To investigate the relationship between prediabetes and preclinical atherosclerosis in apparently healthy individuals using a comprehensive proteomic approach.

Methods

This cross-sectional, population-based study included 389 participants (mean age 49 ± 10 years; 47% males) from the Białystok PLUS cohort in Poland. Individuals with known diabetes, major cardiovascular, inflammatory, or malignant diseases, or those receiving steroidal or lipid-lowering therapy were excluded. Carotid ultrasound was used to assess preclinical atherosclerosis, and prediabetes was defined as impaired fasting glucose, impaired glucose tolerance, or HbA1c 5.7–6.4%. Proteomic profiling was performed using the Olink® Reveal platform, enabling deep profiling of 1050 proteins with the Proximity Extension Assay and next-generation sequencing readout, yielding log2-scaled NPX (Normalized Protein eXpression) values. In preliminary analyses, we identified proteins associated with prediabetes and then linked them to early atherosclerotic lesions.

Results

A block-sPLS-DA model integrating clinical and proteomic data revealed clear separation between participants with and without prediabetes. The clinical block comprised eight variables reflecting cardiometabolic status, whereas the proteomic block retained 45 proteins across two components. The heatmap shows pairwise Pearson correlations between selected serum proteins and clinical variables (Fig. 1). Vascular and age measures cluster together and share correlation patterns distinct from those of BMI and glycaemic parameters. A protein module including the ectodysplasin A2 receptor (EDA2R) and leiomodin 1 (LMOD1) correlates positively with age and vascular parameters, and inversely with GFR and HDL-C. Multivariable linear regression analyses were performed with selected vascular parameters as dependent variables and clinical covariates, together with proteins identified in Component 2, which are weakly related to clinical parameters and thus may represent novel biomarkers associated with prediabetes (Fig. 2).

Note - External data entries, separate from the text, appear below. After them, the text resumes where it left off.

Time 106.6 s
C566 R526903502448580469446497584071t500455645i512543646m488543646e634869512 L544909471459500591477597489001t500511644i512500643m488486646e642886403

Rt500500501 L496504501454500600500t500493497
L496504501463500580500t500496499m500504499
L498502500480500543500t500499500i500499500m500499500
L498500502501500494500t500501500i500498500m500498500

Expression of EDA2R (B = 0.05; P = 0.001), C16orf89 (B = 0.05; P = 0.001), and LMOD1 (B = 0.039; P = 0.016) was associated with increased IMT. Functional enrichment analysis of selected proteins revealed significant overrepresentation of proteins associated with synapse maturation.

Conclusion

An integrative block-sPLS-DA approach separated individuals with prediabetes from those without and revealed a proteomic signature independent of clinical covariates. Within this signature, the expression of LMOD1, EDA2R, and C16orf89 showed robust associations with atherosclerosis-related vascular traits. Enrichment analyses highlighted proteins involved in neuronal processes as candidate pathways linking early glucose disturbances with preclinical atherosclerosis.